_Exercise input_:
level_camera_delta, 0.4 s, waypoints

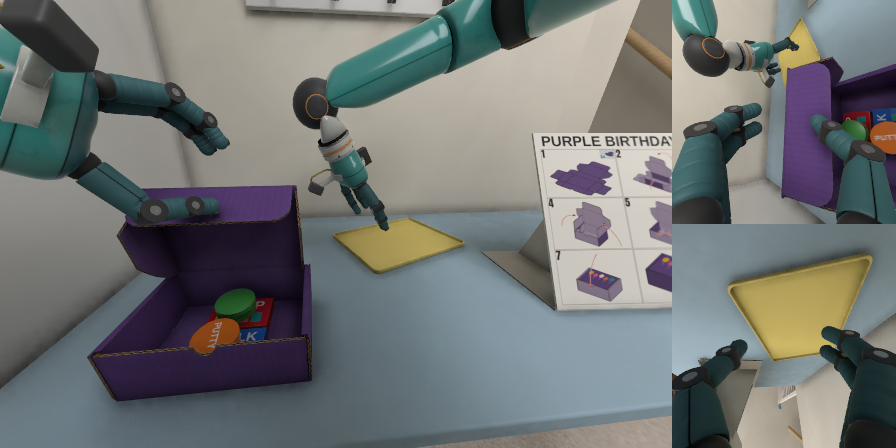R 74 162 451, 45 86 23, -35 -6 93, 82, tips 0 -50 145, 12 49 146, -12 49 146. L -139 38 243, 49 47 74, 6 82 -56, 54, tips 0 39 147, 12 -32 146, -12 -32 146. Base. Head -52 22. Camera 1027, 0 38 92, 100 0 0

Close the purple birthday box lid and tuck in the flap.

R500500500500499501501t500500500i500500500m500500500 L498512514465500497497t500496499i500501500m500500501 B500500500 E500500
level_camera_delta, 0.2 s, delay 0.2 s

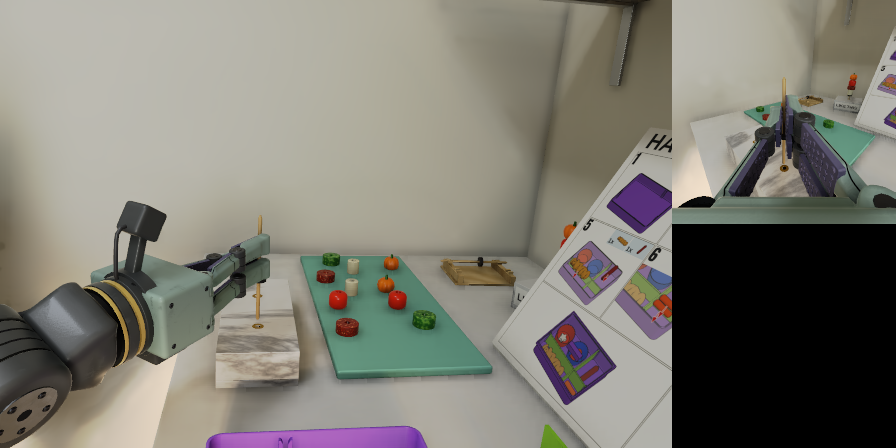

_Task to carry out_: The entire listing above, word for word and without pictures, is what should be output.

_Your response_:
level_camera_delta, 0.4 s, waypoints

R 74 162 451, 45 86 23, -35 -6 93, 82, tips 0 -50 145, 12 49 146, -12 49 146. L -139 38 243, 49 47 74, 6 82 -56, 54, tips 0 39 147, 12 -32 146, -12 -32 146. Base. Head -52 22. Camera 1027, 0 38 92, 100 0 0

Close the purple birthday box lid and tuck in the flap.

R500500500500499501501t500500500i500500500m500500500 L498512514465500497497t500496499i500501500m500500501 B500500500 E500500
level_camera_delta, 0.2 s, delay 0.2 s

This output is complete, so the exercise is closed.